Here, there is no plausible suggestion that Judge Moore acted outside his judicial capacity or in the clear absence of all jurisdiction. Accordingly, the judge is entitled to absolute immunity.
D. Matt Whited, Travis Cross, and the DSS Workers
Lester's complaint also fails to state a plausible claim for relief under § 1983 against Officer Matt Whited, Counselor Travis Cross, and the DSS workers, all of whom are accused of providing false testimony in state court. “[T]he Supreme Court has specifically held that police officers are immune from an action arising under § 1983 for alleged perjury.” Smith v. McCarthy, 349 Fed.Appx. 851, 858 n. 10 (4th Cir. 2009) (citing Briscoe v. LaHue, 460 U.S. 325, 342-43 (1983)). For similar reasons, Cross and the DSS workers are immune from liability for any testimony provided during the course of the state proceedings. See Stem v. Ahearn, 908 F.2d 1, 6 (5th Cir. 1990) (holding that “adverse testimony at a child-custody hearing . . . constitutes witness testimony that is absolutely immune from section 1983 liability”) (citing Briscoe, 460 U.S. at 342-47).

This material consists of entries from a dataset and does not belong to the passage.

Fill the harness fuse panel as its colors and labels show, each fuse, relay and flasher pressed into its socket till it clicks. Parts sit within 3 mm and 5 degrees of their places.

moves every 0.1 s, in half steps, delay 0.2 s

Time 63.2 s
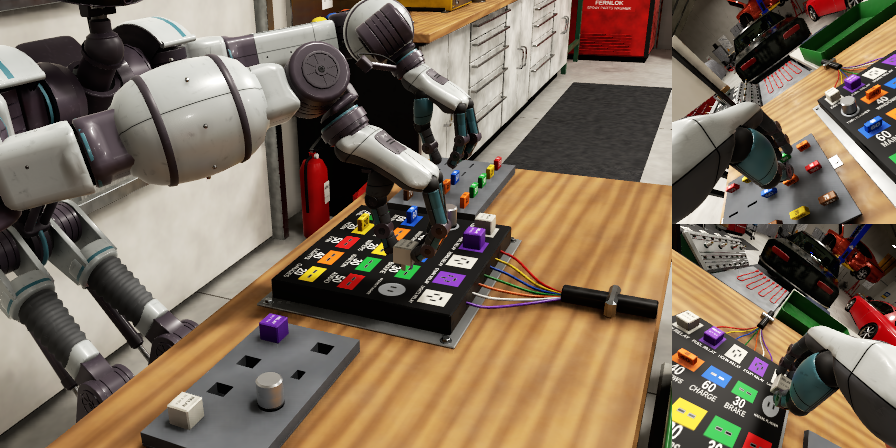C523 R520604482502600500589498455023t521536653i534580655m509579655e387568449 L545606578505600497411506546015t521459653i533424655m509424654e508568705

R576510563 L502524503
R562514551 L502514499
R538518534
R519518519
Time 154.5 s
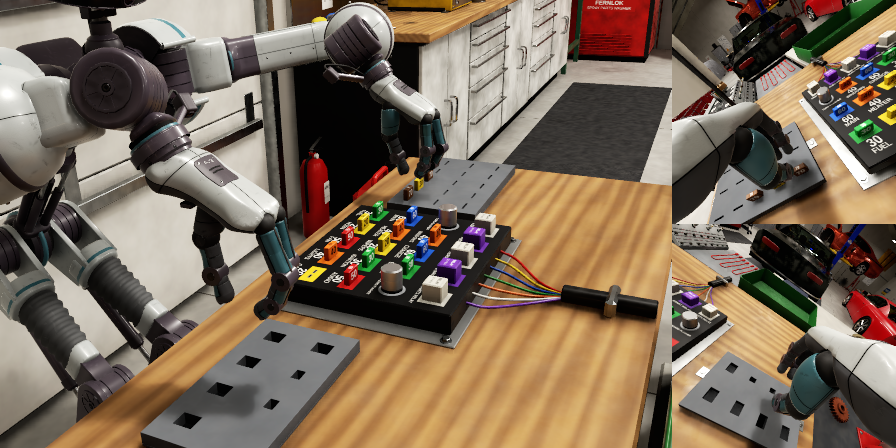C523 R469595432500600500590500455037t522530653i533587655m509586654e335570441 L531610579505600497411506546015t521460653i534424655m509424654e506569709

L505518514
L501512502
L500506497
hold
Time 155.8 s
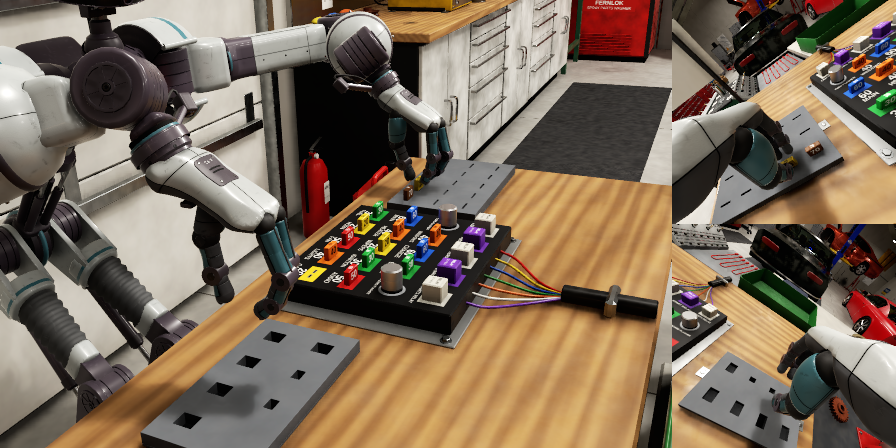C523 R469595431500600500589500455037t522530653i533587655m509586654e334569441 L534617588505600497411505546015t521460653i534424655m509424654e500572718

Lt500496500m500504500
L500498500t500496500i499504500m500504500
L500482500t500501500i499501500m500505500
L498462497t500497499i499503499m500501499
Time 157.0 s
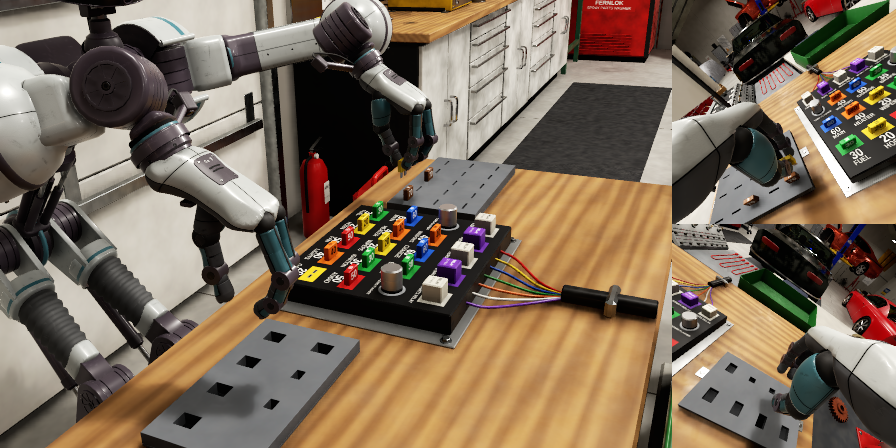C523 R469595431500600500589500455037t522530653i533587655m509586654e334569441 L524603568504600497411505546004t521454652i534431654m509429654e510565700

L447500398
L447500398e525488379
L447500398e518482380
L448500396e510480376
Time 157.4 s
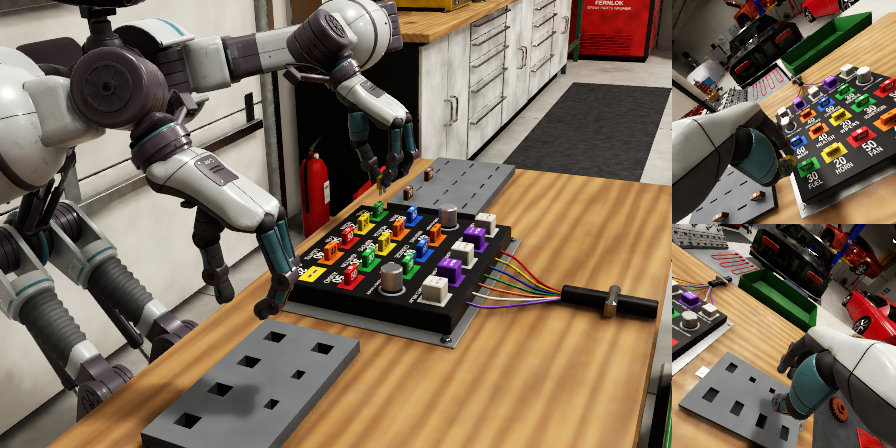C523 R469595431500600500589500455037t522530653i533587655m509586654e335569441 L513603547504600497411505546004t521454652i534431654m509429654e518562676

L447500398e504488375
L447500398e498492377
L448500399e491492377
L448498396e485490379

E. Probation Officer Bleavens
Finally, the complaint fails to state a claim against Lester's probation officer, Eddie Bleavens. Lester alleges that Bleavens “came to court” but made “no attempt to help [him],” even though Lester was “working” and doing well. Am. Compl. at 5. Lester's allegations against Bleavens do not make out a plausible constitutional violation. And to the extent that Bleavens appeared as a witness during the course of the state proceedings, he is immune from liability for any claim based on his testimony. Id.
IV. Conclusion
For the foregoing reasons, the court concludes that the amended complaint must be dismissed for failure to state a claim upon which relief may be granted. An appropriate order will be entered.